Immigration reform. A hotbed of controversy with valid issues and logical fallacies on all fronts.
Open borders is a valid proposition arriving at an inopportune occasion. Some argue that it is a clear threat to national sovereignty, while others argue it is necessary for truly free and open commerce between nations and individuals alike. From a libertarian perspective, it seems to me that the current debate poses a moral and ethical trap.
Milton Friedman knew what he was talking about when he argued that we as a nation can have either open borders or a welfare state, but not both.
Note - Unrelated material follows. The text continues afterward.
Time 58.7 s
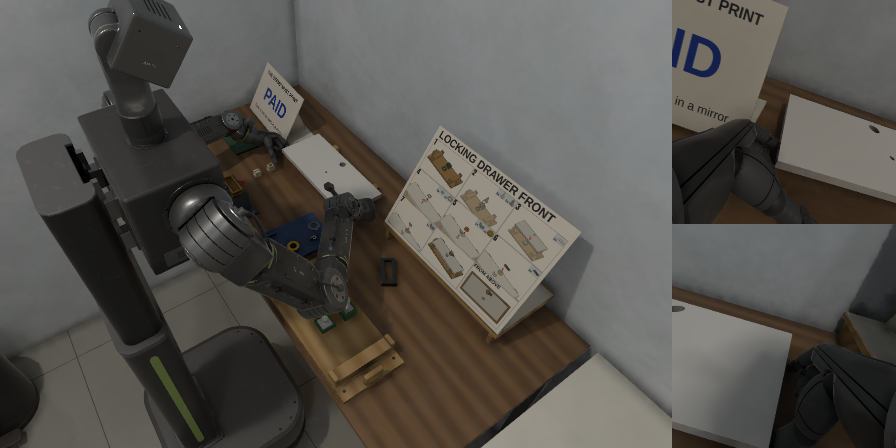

Sustaining a welfare state and open borders simultaneously would spell the doom of our society inside of a generation as we would be flooded with unskilled migrants and our homelessness rate would spiral even further out of all conceivable control. This would not even be the worst of this catastrophe. It is a sucker’s play that we are pulled into this debate as our social safety net is more attractive to the third world than ever before with no audible discussion on it to be found in the mainstream.
The debate comes at a very poor time in our nation’s history. Americans are flooded with daily reports of larger and larger caravans of migrants, not only from South America and Mexico, but now even from Africa. We are greeted with reports of rumors seeded in impoverished third world communities of how easy it is to cross our borders and acquire welfare and food subsidies. These reports should get more attention than the caravans themselves.
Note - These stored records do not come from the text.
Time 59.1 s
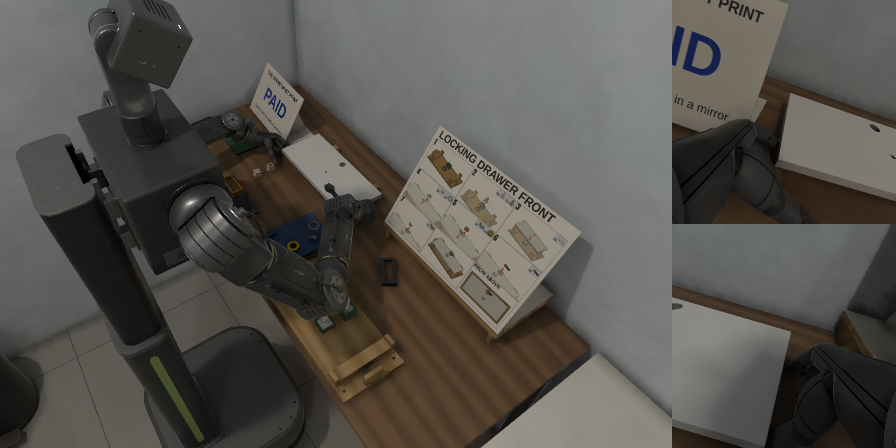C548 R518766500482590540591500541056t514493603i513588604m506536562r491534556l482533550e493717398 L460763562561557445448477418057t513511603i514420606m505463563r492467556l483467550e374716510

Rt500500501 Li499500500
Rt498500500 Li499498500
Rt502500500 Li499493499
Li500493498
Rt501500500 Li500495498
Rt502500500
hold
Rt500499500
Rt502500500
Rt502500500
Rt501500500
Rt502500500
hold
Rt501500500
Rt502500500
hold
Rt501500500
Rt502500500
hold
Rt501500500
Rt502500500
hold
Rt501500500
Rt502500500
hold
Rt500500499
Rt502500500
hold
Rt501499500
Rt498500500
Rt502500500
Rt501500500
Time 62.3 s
Back in 2013, Judicial Watch reported on a scandal involving SNAP benefits being advertised south of the border at public expense. Since then, reports have occasionally surfaced of this being a recurring problem. This illustrates in bold relief the corruption of the left-wing side of the bipartisan Open Borders Lobby, which appears to desire both open borders and a welfare state. Clearly against the advice of Milton Friedman.
The carrot on a stick of SNAP benefits being exposed nearly a decade ago illustrates that reports of such aforementioned rumors could very well have a basis in reality as a coordinated effort.
In early July 2014, there was a minor debate in the Wall Street Journal about constitutional amendments guaranteeing open borders. In the first article by L. Gordon Crovitz, he proposed an amendment reading simply,’There Shall Be Open Borders’. In the rebuttal by Joseph Hodonsky, it is added, ‘But No Free Lunches’. Mr. Hodonsky soberly observes that in our present climate, open borders is a sure-fire means to achieve a population competing with India or China virtually overnight.
The libertarian movement would be best served by avoiding this subject in favor of continuing to formulate arguments against the welfare state and how to maximize prosperity for all in anticipation of the day when the debate over national boundaries can be had without risking the creation of excessive strain on our social safety nets.
We who agree with what Rothbard and Friedman had to say on sovereignty and commerce need to step back and take stock of our social priorities before going down this deeply controversy-ridden path. A failure to do this could drastically undermine the viability of either, as warned decades ago by Milton Friedman.